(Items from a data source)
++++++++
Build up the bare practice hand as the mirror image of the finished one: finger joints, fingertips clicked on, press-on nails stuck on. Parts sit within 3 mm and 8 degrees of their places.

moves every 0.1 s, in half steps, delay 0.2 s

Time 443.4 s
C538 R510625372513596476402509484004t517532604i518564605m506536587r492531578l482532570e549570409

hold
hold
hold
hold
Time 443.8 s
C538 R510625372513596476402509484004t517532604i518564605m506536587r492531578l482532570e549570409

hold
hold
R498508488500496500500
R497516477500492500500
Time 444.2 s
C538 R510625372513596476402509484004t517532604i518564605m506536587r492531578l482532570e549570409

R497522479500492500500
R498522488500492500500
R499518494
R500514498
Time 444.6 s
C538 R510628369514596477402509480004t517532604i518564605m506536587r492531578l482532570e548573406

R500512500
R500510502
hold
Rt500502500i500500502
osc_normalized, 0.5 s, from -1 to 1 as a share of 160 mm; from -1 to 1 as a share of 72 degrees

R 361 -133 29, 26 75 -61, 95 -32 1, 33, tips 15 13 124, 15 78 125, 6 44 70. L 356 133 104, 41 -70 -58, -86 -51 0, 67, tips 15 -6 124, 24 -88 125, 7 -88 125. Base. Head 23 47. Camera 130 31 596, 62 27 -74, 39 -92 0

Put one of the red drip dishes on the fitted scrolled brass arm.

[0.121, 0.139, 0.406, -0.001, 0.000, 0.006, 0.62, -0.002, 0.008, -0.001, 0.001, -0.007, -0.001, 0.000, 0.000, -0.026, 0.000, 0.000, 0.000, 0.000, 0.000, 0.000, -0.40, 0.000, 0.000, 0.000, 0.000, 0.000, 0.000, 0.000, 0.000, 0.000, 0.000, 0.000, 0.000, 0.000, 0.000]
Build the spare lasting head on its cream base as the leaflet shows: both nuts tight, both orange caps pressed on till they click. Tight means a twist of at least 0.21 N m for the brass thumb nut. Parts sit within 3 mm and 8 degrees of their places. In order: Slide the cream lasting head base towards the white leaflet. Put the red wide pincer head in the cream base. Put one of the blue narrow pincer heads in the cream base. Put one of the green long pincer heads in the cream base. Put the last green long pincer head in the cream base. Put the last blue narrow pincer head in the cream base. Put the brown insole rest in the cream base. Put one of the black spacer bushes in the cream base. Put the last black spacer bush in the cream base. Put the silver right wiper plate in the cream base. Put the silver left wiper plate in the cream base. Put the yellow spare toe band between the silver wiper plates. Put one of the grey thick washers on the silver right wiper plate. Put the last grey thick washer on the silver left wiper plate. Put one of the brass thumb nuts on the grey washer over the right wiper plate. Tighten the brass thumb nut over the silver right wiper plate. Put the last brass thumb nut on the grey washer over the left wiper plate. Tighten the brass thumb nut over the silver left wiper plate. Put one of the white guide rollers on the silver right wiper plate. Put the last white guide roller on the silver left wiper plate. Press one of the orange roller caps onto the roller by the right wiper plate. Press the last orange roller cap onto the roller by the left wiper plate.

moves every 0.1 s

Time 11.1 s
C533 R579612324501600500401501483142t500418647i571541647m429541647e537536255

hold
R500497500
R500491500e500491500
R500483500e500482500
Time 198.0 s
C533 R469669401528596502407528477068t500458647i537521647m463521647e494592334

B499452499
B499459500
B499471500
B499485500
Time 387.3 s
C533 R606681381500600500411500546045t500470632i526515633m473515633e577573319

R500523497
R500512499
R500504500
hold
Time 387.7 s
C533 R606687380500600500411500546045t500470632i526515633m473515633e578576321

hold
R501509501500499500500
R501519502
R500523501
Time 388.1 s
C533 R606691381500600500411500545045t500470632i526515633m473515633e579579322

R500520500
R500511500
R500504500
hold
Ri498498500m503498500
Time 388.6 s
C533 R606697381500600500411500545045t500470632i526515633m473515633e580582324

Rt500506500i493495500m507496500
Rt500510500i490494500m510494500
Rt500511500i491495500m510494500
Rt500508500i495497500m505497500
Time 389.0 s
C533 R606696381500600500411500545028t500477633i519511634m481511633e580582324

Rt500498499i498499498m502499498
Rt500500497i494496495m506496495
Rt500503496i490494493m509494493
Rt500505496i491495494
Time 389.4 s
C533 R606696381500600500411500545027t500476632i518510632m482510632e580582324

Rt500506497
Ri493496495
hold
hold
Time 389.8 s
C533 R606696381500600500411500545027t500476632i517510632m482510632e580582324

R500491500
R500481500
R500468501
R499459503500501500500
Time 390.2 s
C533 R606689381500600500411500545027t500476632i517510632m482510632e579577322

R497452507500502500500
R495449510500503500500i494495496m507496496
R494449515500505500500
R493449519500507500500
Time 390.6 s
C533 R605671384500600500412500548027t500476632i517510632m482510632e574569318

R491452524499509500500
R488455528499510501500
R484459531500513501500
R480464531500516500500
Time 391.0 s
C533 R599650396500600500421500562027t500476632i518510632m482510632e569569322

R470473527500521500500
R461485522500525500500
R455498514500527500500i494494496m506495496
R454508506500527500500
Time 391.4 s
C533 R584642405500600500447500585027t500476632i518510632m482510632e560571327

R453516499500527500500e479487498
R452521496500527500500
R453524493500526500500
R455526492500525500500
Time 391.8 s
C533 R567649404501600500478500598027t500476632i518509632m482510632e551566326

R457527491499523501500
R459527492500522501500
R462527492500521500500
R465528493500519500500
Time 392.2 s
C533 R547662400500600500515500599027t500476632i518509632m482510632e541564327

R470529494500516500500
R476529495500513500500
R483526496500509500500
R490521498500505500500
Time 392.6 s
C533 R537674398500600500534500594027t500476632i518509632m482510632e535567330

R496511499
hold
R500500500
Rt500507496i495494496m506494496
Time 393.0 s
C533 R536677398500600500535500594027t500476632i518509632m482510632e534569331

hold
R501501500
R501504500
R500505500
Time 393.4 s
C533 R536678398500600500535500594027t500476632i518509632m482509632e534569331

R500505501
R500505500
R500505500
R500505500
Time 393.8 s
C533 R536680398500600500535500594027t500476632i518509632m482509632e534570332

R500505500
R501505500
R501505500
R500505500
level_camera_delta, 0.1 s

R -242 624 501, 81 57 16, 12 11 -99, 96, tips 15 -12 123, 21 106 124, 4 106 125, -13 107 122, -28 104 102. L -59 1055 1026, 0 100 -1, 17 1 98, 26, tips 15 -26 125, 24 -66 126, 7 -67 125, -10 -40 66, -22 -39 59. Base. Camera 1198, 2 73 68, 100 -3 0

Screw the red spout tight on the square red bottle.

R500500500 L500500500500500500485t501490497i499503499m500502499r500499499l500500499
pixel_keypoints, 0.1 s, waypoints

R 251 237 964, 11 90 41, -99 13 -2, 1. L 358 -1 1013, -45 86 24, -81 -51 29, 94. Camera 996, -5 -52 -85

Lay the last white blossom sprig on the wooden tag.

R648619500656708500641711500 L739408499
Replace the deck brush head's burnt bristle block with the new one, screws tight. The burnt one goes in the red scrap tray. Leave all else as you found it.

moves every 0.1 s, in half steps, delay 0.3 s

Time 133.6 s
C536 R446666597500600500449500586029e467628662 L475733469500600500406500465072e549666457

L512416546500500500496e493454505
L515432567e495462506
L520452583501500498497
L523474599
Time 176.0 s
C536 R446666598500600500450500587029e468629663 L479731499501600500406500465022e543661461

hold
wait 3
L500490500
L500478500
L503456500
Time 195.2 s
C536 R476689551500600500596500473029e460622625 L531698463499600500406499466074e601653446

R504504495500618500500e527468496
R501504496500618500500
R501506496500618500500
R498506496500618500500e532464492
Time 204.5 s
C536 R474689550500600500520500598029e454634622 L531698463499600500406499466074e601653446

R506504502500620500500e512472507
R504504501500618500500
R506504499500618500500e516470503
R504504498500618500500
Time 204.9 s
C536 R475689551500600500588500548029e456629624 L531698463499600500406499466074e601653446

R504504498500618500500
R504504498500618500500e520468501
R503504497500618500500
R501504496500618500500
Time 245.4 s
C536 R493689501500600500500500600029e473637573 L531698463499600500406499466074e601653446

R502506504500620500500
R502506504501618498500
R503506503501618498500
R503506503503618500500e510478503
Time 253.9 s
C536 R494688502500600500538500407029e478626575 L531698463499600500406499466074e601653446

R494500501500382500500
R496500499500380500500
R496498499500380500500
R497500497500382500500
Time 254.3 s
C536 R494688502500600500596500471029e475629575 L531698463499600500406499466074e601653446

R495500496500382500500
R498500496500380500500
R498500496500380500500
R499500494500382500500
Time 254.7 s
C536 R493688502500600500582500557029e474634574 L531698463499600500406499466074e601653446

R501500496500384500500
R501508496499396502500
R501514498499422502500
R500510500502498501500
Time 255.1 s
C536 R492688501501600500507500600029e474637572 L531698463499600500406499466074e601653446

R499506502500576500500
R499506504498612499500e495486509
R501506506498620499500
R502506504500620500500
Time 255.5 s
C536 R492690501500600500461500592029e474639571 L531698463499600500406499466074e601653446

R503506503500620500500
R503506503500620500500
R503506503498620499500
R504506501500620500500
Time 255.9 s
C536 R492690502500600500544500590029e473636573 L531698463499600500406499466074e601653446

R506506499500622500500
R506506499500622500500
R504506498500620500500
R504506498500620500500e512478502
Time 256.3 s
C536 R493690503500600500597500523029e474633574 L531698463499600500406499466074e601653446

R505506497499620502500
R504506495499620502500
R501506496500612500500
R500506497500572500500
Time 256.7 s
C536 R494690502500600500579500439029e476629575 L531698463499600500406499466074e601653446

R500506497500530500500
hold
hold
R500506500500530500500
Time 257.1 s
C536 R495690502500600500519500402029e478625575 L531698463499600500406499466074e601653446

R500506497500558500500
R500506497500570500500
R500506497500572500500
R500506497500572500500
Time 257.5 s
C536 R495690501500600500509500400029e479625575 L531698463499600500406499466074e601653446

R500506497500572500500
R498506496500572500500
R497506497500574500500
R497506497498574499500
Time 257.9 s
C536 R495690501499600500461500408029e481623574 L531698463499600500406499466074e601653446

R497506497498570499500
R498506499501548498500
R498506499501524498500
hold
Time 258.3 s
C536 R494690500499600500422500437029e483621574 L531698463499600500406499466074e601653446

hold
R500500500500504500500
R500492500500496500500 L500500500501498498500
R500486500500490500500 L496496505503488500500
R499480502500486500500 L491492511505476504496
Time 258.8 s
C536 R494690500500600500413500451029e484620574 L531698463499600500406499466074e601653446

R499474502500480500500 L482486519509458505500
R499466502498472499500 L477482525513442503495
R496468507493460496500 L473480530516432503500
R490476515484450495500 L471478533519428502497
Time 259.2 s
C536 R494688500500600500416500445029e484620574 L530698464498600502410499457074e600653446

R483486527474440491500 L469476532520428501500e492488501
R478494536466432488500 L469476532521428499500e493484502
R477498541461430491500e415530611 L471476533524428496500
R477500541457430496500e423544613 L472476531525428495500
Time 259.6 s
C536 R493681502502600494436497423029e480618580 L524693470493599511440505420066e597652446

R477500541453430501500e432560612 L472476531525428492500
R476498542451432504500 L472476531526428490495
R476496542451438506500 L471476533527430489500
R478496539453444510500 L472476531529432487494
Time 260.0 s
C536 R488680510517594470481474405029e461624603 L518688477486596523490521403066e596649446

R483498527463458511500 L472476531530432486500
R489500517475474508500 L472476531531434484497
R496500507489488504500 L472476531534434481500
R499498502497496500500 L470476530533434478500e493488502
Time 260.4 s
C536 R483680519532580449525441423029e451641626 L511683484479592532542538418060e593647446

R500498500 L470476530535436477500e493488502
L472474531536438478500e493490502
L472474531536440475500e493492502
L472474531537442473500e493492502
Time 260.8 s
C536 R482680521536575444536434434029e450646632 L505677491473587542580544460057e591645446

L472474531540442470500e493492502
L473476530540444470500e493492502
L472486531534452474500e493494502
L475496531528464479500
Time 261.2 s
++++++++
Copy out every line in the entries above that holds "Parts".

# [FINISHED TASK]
Build up the bare practice hand as the mirror image of the finished one: finger joints, fingertips clicked on, press-on nails stuck on. Parts sit within 3 mm and 8 degrees of their places.
Build the spare lasting head on its cream base as the leaflet shows: both nuts tight, both orange caps pressed on till they click. Tight means a twist of at least 0.21 N m for the brass thumb nut. Parts sit within 3 mm and 8 degrees of their places. In order: Slide the cream lasting head base towards the white leaflet. Put the red wide pincer head in the cream base. Put one of the blue narrow pincer heads in the cream base. Put one of the green long pincer heads in the cream base. Put the last green long pincer head in the cream base. Put the last blue narrow pincer head in the cream base. Put the brown insole rest in the cream base. Put one of the black spacer bushes in the cream base. Put the last black spacer bush in the cream base. Put the silver right wiper plate in the cream base. Put the silver left wiper plate in the cream base. Put the yellow spare toe band between the silver wiper plates. Put one of the grey thick washers on the silver right wiper plate. Put the last grey thick washer on the silver left wiper plate. Put one of the brass thumb nuts on the grey washer over the right wiper plate. Tighten the brass thumb nut over the silver right wiper plate. Put the last brass thumb nut on the grey washer over the left wiper plate. Tighten the brass thumb nut over the silver left wiper plate. Put one of the white guide rollers on the silver right wiper plate. Put the last white guide roller on the silver left wiper plate. Press one of the orange roller caps onto the roller by the right wiper plate. Press the last orange roller cap onto the roller by the left wiper plate.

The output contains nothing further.